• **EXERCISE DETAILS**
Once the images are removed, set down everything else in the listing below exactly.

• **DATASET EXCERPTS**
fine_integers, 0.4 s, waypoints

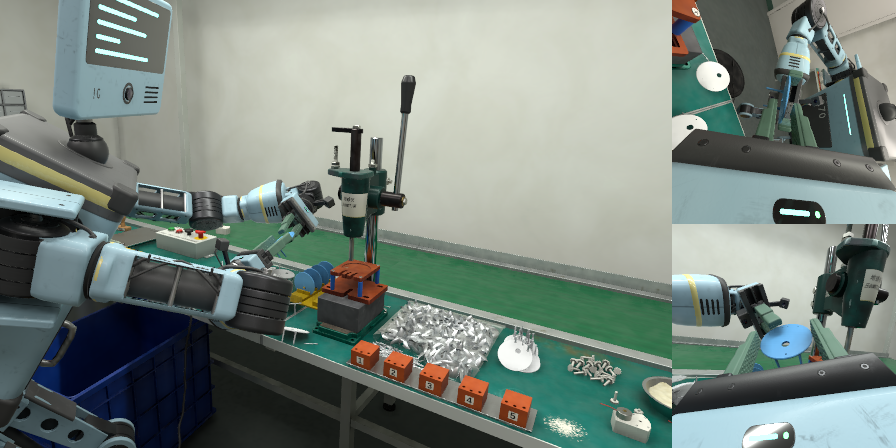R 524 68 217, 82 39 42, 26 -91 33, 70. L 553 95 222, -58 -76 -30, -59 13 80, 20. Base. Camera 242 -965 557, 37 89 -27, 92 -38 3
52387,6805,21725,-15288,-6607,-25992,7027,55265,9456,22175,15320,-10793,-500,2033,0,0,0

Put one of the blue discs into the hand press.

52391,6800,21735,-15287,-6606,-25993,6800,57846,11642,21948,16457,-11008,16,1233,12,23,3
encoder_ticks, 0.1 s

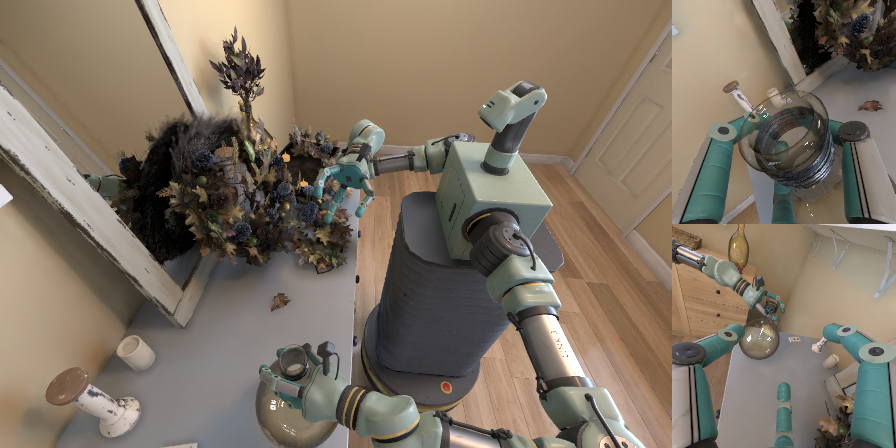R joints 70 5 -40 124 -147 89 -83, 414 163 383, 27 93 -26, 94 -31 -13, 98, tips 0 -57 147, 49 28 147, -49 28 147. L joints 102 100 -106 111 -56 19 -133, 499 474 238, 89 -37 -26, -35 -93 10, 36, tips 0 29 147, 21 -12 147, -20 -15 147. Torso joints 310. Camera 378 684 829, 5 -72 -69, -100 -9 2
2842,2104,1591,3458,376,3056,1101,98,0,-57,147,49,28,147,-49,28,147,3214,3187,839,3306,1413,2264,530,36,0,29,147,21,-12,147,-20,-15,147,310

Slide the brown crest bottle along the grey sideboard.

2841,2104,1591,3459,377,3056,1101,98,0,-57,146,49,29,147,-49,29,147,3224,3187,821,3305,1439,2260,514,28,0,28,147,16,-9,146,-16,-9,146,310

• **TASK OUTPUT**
fine_integers, 0.4 s, waypoints

R 524 68 217, 82 39 42, 26 -91 33, 70. L 553 95 222, -58 -76 -30, -59 13 80, 20. Base. Camera 242 -965 557, 37 89 -27, 92 -38 3
52387,6805,21725,-15288,-6607,-25992,7027,55265,9456,22175,15320,-10793,-500,2033,0,0,0

Put one of the blue discs into the hand press.

52391,6800,21735,-15287,-6606,-25993,6800,57846,11642,21948,16457,-11008,16,1233,12,23,3
encoder_ticks, 0.1 s

R joints 70 5 -40 124 -147 89 -83, 414 163 383, 27 93 -26, 94 -31 -13, 98, tips 0 -57 147, 49 28 147, -49 28 147. L joints 102 100 -106 111 -56 19 -133, 499 474 238, 89 -37 -26, -35 -93 10, 36, tips 0 29 147, 21 -12 147, -20 -15 147. Torso joints 310. Camera 378 684 829, 5 -72 -69, -100 -9 2
2842,2104,1591,3458,376,3056,1101,98,0,-57,147,49,28,147,-49,28,147,3214,3187,839,3306,1413,2264,530,36,0,29,147,21,-12,147,-20,-15,147,310

Slide the brown crest bottle along the grey sideboard.

2841,2104,1591,3459,377,3056,1101,98,0,-57,146,49,29,147,-49,29,147,3224,3187,821,3305,1439,2260,514,28,0,28,147,16,-9,146,-16,-9,146,310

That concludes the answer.